Mami Briggs nunca se había sacado el carné, así que Jethro había ido por la vieja furgoneta, que estaba en un garaje a pocos metros de la casa. Mientras regresaba a casa, había visto que una mujer bien vestida se había caído en la acera. Era la madre de Allie, como había descubierto más tarde.

La recogió y la llevó a su casa. La mujer, que le había asegurado que jamás se había desmayado anteriormente, le suplicó que se quedara a tomar un té hasta que llegara su hermana del trabajo.

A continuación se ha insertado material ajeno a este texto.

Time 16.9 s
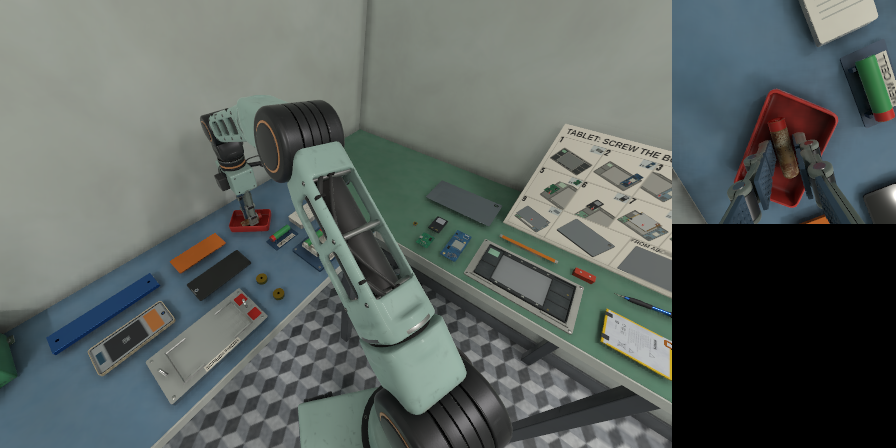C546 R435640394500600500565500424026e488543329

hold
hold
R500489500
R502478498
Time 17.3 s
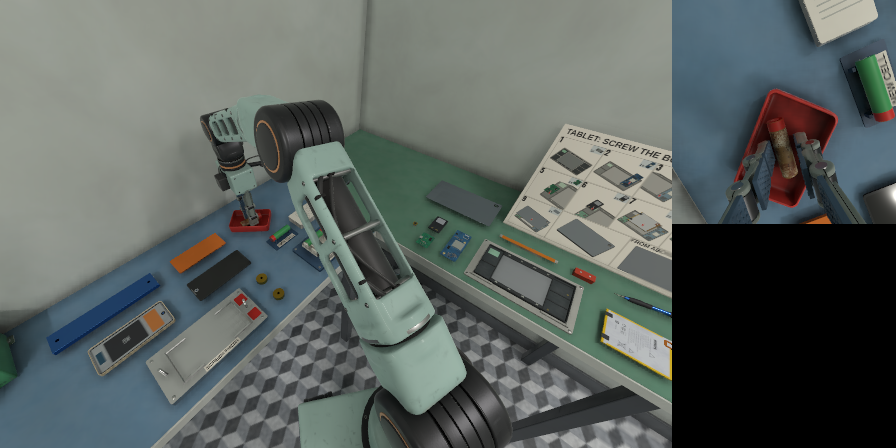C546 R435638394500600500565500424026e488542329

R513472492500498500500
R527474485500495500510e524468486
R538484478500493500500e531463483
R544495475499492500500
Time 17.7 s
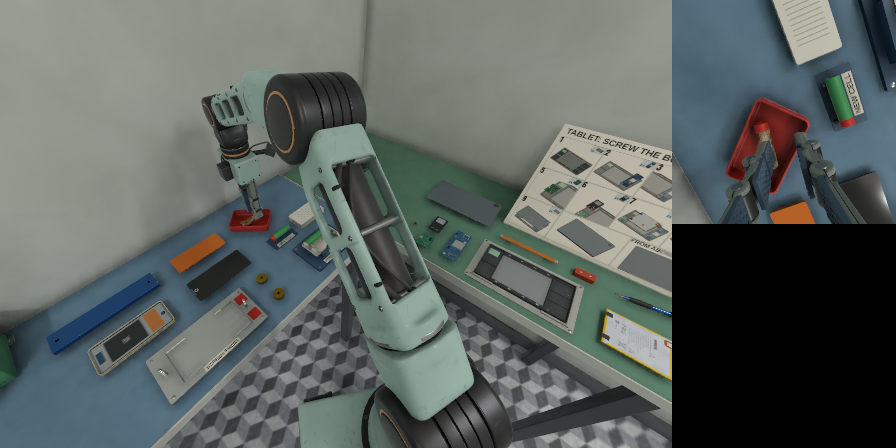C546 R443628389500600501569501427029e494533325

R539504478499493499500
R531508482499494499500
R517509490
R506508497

La mujer, Laura Brannan, incluso entonces él no había reparado en la coincidencia del apellido, se había mostrado muy amable, aunque su fragilidad, su palidez y tristeza le habían dejado algo preocupado. Antes de salir, habló con su hermana aparte para darle un consejo.

–No quiero parecer alarmista, pero creo que debería convencerla para que se haga un chequeo médico.

–Puedo intentarlo, pero no dejará de trabajar. Si hubiera estudiado una profesión, en vez de abandonarse en manos de un hombre inútil, no tendría ahora que ir por ahí limpiando casas por el día y despachos por la noche y no estaría tan agotada.

La hermana, Fran, odiaba a los hombres, evidentemente. Él se había despedido de ella y había olvidado el incidente por completo. Pero al día siguiente, cuando estaba subido en la escalera, limpiando las ventanas de mami Briggs, la mujer a la que llevaba doce meses sin ver había ido a verlo para acompañar a su madre, que quería agradecerle la ayuda que la había prestado aquel día.